And we tend to think about the most spectacular moment as being the moment where we then overlook all of these daily infractions that happen, which remind me a lot of the Black Codes and Jim Crow law, when Black people are continually forced to step away from the sidewalk to let a white person. All of these denigrations that happen over and over and over that build a pressure point, I think that's such an essential thing to remember is not necessarily the spectacular moment that we need to be paying attention to, but the daily infractions of our own human rights and civil rights. So thank you for bringing that to bear. Did you want to say something.

DAVE ELLIS: Yeah. When I spend a lot of time, excuse me, just talking with young men in my community, young men and women, and they will tell me flat out, we don't know what's going to come at us. We watch TV. We know what happens in our personal lives. Valid or not, real or not, it's the perception that I don't know what's going to happen if I get stopped.

Now, I happen to have been one of the people who has been stopped. In fact, I told my son-in-law, watch because I said, there was a squad car. He's going to turn around and follow me. And he did and pulled up right behind me, pulled me over. And I handed him, gave him everything he needed. But fine, we're done.
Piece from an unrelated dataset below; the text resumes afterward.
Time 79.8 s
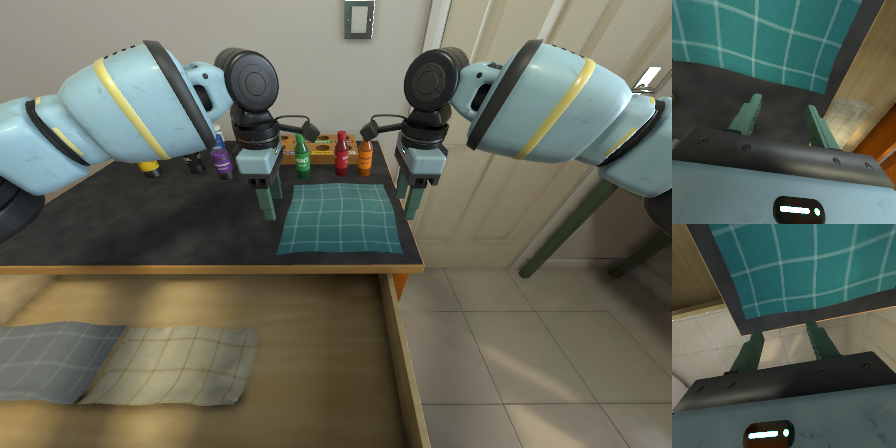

And my son-in-law looked at me and said, dad, how can you do that? How can you take this day after day? And I said, because I don't want him to be afraid of me. And it's not about whether or not I'm afraid of him. He's the one with the gun in my instance.
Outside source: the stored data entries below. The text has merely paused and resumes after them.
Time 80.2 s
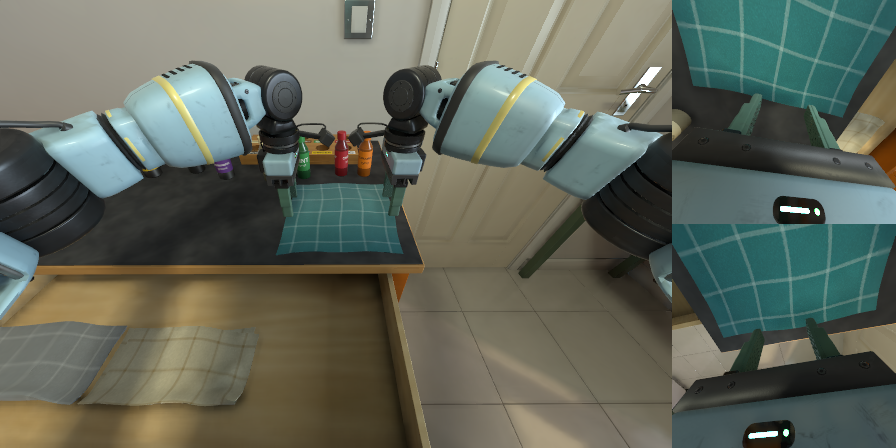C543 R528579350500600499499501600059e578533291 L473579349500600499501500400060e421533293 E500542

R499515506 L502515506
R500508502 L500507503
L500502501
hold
Now, in some instances, somebody else has the gun also. And that's a dangerous situation when you've got people that are constantly worried about, I mean, I hosted conversations in Saint Paul and in Rochester right after the George Zimmerman verdict, the whole conversation. What have we learned?

And even within that dialogue, there were about 150 people at Wilder that night. And even within that dialogue, people were still at odds with one another, trying to understand how am I supposed to respond? As a Black man who gets to-- how am I supposed to respond?

If I say things the wrong way, then I get locked up. If I don't say anything at all, I almost feel like I'm being stripped of my manhood. And that's a real difficult thing for me to swallow. I don't know about anybody else. I don't take that one very well.

SARAH BELLAMY: Well, and the point that you make that's, I think, particularly poignant is the way in which-- I'm thinking about Trayvon Martin, Tamir Rice, Jordan Davis, Daniel Maiden Jr. child after child after child that we've seen through the news. And they get younger and younger down to eight years old and then the proliferation of literature that comes out from Black parents talking to each other about how to manage their children so that they're safe out in the world.

And what we end up teaching them-- and this is something we grapple with at Penumbra when we're training young artists. And we know them to be goofy, silly kids, but they are in men's bodies, and they walk through the doors, and you can't follow them. But the children are asked to manage the fear of adults and that we put that burden upon them in a way that is so unfair. Not only does it strip them of their childhood and of what that should be, but it trains adults to rely on a child to manage them in a way so that if children are doing that, they're held accountable if they haven't been raised in that way.

NEKIMA LEVY-POUNDS: But we've been doing that since the days of slavery.

SARAH BELLAMY: Oh, I know. I know that.

NEKIMA LEVY-POUNDS: I'm saying for the sake of the audience for them to understand that this is how we have survived, having to train our children with a different set of rules by which to abide that white children often don't even have to think about, because we want to protect them. Mothers, during the days of slavery, having to tell their children how to respond to people on the streets, slave masters, people who they were working for in order to protect their lives.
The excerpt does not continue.